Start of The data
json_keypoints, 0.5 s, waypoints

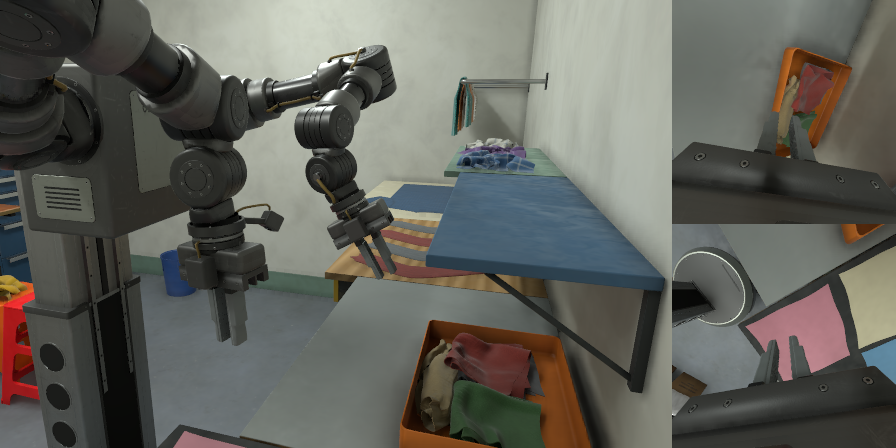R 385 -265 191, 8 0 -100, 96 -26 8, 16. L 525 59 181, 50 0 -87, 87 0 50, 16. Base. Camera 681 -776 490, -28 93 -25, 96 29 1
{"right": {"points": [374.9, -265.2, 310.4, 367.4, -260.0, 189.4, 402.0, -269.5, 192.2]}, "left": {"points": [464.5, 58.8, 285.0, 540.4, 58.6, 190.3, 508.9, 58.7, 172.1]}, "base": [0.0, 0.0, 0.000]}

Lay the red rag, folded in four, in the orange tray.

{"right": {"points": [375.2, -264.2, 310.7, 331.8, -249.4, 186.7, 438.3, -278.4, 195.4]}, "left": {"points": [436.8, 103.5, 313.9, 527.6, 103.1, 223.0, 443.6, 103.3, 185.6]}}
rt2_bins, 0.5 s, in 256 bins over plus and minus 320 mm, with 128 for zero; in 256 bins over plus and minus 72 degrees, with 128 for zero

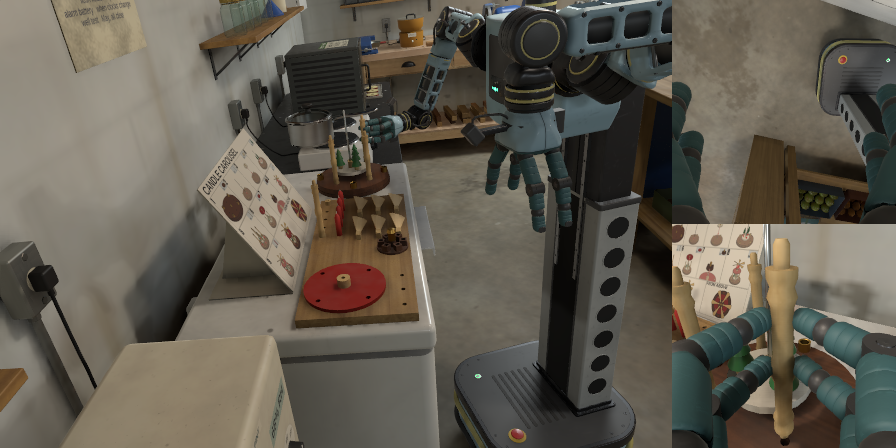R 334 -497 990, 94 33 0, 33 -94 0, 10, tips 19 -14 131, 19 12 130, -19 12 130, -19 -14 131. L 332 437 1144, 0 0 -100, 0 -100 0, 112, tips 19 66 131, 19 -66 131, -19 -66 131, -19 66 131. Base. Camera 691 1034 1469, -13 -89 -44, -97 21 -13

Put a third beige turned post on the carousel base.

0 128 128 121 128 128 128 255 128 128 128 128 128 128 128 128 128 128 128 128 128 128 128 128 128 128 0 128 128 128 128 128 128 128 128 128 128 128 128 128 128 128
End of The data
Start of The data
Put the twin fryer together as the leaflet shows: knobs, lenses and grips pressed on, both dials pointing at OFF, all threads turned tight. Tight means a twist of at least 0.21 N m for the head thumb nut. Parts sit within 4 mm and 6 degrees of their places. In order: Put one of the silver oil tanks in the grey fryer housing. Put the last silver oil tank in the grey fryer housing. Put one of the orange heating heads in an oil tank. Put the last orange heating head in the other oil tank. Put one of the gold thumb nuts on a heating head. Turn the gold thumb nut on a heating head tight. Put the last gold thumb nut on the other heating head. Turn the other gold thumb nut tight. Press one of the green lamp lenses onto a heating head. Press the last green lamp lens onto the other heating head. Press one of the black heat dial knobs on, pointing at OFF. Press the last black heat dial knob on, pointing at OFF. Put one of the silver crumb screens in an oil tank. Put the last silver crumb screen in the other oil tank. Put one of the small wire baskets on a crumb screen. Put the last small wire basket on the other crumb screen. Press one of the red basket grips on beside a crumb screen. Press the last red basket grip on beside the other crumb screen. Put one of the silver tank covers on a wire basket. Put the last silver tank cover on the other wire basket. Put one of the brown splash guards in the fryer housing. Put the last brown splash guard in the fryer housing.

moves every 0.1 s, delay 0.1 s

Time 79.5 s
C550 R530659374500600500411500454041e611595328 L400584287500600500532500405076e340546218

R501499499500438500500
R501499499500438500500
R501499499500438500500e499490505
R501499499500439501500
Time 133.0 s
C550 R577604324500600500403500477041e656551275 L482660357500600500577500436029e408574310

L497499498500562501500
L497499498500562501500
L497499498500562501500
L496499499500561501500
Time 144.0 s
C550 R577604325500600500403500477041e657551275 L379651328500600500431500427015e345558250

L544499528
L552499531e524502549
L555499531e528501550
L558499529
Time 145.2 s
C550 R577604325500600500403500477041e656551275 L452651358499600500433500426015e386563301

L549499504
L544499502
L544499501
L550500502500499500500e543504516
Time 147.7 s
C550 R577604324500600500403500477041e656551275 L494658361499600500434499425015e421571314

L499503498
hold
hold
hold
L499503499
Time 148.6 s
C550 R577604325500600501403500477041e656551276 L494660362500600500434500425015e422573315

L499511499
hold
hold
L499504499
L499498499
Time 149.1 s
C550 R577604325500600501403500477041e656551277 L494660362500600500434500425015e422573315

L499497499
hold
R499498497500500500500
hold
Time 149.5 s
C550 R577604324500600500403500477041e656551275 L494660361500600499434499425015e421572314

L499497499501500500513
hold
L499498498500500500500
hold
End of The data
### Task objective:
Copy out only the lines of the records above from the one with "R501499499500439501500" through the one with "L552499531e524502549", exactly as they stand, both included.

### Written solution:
R501499499500439501500
Time 133.0 s
C550 R577604324500600500403500477041e656551275 L482660357500600500577500436029e408574310

L497499498500562501500
L497499498500562501500
L497499498500562501500
L496499499500561501500
Time 144.0 s
C550 R577604325500600500403500477041e657551275 L379651328500600500431500427015e345558250

L544499528
L552499531e524502549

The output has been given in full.